Replace subtrees that don't improve validation accuracy.
"""
if node.is_leaf():
return node
# Determine which validation samples go left and right
if node.feature is not None:
left_mask = X_val[:, node.feature] <= node.threshold
right_mask = ~left_mask
# Recursively prune children first
if np.sum(left_mask) > 0:
node.left = self.prune(node.left,
X_val[left_mask], y_val[left_mask])
if np.sum(right_mask) > 0:
node.right = self.prune(node.right,
X_val[right_mask], y_val[right_mask])
# Check if replacing this subtree with a leaf improves accuracy
if len(y_val) > 0:
# Current subtree accuracy
current_preds = np.array([self._predict_single(x, node)
for x in X_val])
current_acc = np.mean(current_preds == y_val)

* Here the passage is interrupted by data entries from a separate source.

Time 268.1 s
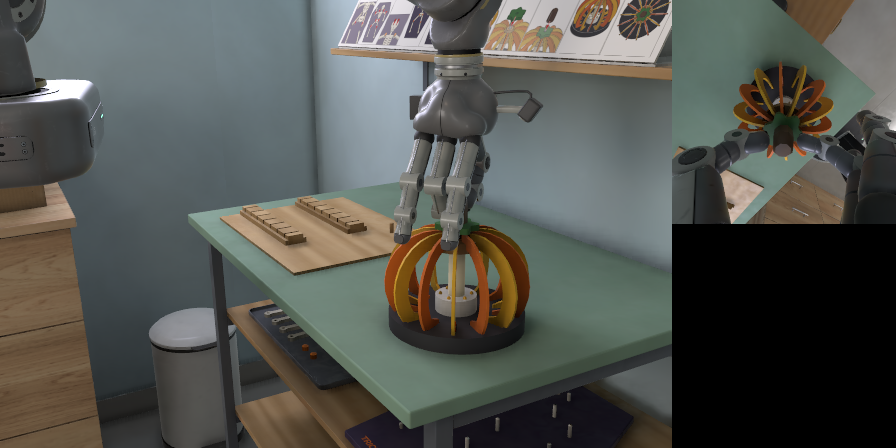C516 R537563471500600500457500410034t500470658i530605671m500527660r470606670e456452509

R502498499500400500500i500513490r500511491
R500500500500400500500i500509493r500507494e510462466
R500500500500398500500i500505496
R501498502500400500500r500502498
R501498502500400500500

# Leaf accuracy (majority class)
majority_class = Counter(y_val).most_common(1)[0][0]
leaf_acc = np.mean(majority_class == y_val)
# Replace with leaf if it is at least as accurate
if leaf_acc >= current_acc:
return Node(value=majority_class)
return node
Interview tip: When discussing pruning, always mention the bias-variance tradeoff. Pre-pruning is faster but may stop too early (underfitting). Post-pruning grows the full tree first and then removes branches, which is more thorough but computationally expensive. In practice, most libraries (scikit-learn) use cost-complexity pruning (ccp_alpha parameter).